Looking ahead, Ribar said Sonida would continue to emphasize strong local leadership development as the “key to our success” in hiring and retention. The company has launched an integration team led by Chief Clinical Officer Tabitha Obenour to establish best practices in operations for new communities that enter the Sonida fold.
“Half the battle is just getting to know where everything lives and what different types of systems we use, and how they’re integrated into day-to-day life,” Ribar told SHN. “It’s about establishing relationships with local leadership and showing them how Sonida has proven to be successful.”
Also in the second quarter, Sonida expanded relationships with four new lenders offering debt capital for recent acquisitions.
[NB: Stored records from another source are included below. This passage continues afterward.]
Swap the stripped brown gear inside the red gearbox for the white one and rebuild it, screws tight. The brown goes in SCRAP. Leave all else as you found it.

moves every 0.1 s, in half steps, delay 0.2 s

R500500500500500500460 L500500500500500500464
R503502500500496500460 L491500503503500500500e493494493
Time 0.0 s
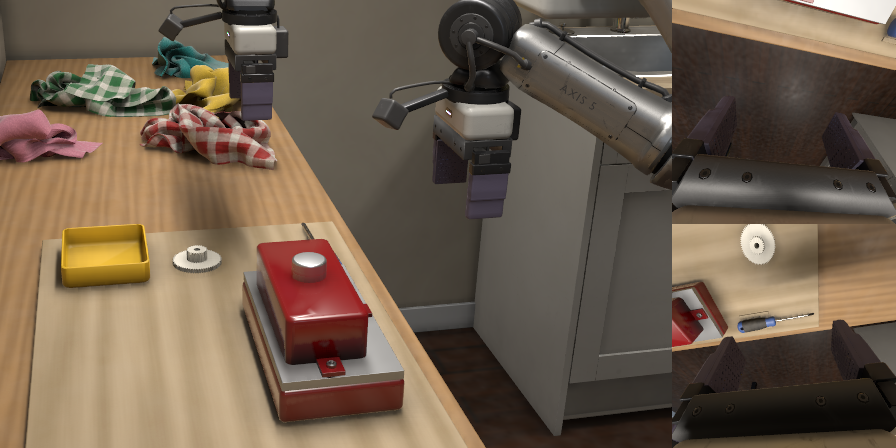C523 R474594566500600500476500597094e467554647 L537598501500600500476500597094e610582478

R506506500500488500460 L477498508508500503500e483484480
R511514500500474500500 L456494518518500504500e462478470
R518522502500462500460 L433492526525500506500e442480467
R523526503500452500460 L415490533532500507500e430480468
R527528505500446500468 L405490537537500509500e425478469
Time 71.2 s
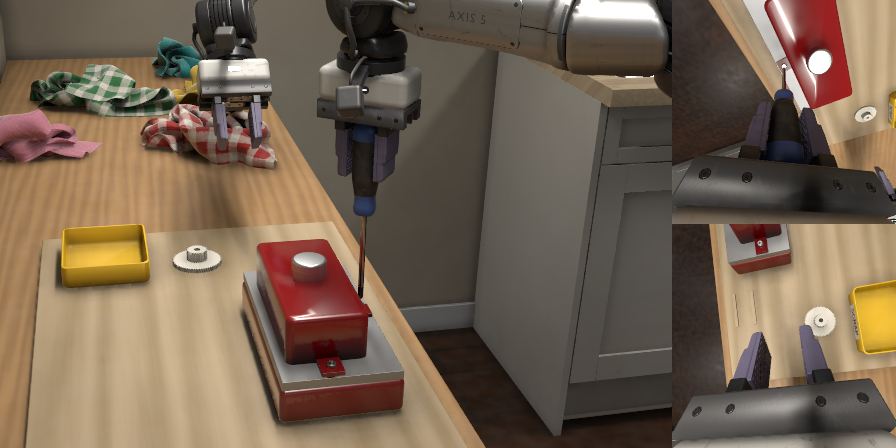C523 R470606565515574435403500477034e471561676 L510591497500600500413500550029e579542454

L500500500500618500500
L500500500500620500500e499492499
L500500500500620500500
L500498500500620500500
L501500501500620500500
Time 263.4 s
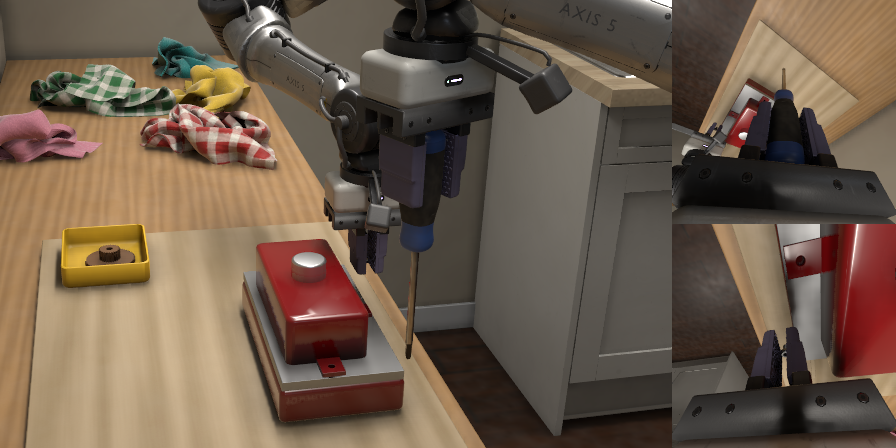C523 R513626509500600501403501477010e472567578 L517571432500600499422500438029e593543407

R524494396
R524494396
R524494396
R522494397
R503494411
Additionally, resident rates increased by 9.4% compared to last year, in conjunction with the reworked care levels through its Magnolia Trails memory care program.
For the remainder of the year, Ribar said Sonida would continue to pursue the acquisition of senior living assets, either as a sole owner or through a joint venture structure. Opportunities abound as defaults continue and distress drives transactions, leading to potential sales—all of which mean well-capitalized companies can add communities at attractive prices.
“We want to stay true to our strategy, and we feel there’s a significant amount of opportunity in the immediate term and in the near-term future,” Ribar told SHN.